我正在尝试按照此处描述的 GPFlow(使用 v2.1.3)中的多类分类:
https://gpflow.readthedocs.io/en/master/notebooks/advanced/multiclass_classification.html
与示例的不同之处在于X向量是 10 维的,要预测的类数是 5。但是在使用诱导变量时似乎存在维数错误。我更改了内核并使用虚拟数据来实现可重复性,只是想让这段代码运行。我把变量的维度放在了以防万一。任何损失计算都会导致错误,例如:
ValueError: Dimensions must be equal, but are 10 and 5 for '{{node truediv}} = RealDiv[T=DT_DOUBLE](strided_slice_2, truediv/softplus/forward/IdentityN)' with input shapes: [200,10], [5].
就好像它需要诱导变量的Y结果,但 gpflow 站点上的示例不需要它,或者它混淆了X输入的长度和要预测的类数。
我尝试在gpflow 分类实现中扩展Y的维度,但没有帮助。
可重现的代码:
import gpflow
from gpflow.utilities import ops, print_summary, set_trainable
from gpflow.config import set_default_float, default_float, set_default_summary_fmt
from gpflow.ci_utils import ci_niter
import random
import numpy as np
import tensorflow as tf
np.random.seed(0)
tf.random.set_seed(123)
num_classes = 5
num_of_data_points = 1000
num_of_functions = num_classes
num_of_independent_vars = 10
data_gp_train = np.random.rand(num_of_data_points, num_of_independent_vars)
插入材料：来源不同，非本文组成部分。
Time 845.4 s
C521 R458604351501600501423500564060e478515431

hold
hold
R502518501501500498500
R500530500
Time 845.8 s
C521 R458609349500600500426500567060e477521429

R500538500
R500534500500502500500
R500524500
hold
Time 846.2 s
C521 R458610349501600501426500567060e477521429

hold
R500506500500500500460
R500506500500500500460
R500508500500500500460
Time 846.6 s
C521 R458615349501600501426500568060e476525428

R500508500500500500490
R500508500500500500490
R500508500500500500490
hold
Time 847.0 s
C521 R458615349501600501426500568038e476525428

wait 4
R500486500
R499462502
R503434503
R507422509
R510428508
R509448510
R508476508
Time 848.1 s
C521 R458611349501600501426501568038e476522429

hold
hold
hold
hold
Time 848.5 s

data_gp_train_target_hot = np.eye(num_classes)[np.array(random.choices(list(range(num_classes)), k=num_of_data_points))].astype(bool)
data_gp_train_target = np.apply_along_axis(np.argmax, 1, data_gp_train_target_hot)
data_gp_train_target = np.expand_dims(data_gp_train_target, axis=1)
data_gp = ( data_gp_train, data_gp_train_target )
lengthscales = [0.1]*num_classes
variances = [1.0]*num_classes
kernel = gpflow.kernels.Matern32(variance=variances, lengthscales=lengthscales)
# Robustmax Multiclass Likelihood
invlink = gpflow.likelihoods.RobustMax(num_of_functions) # Robustmax inverse link function
likelihood = gpflow.likelihoods.MultiClass(num_of_functions, invlink=invlink) # Multiclass likelihood
inducing_inputs = data_gp_train[::5].copy() # inducing inputs (20% of obs are inducing)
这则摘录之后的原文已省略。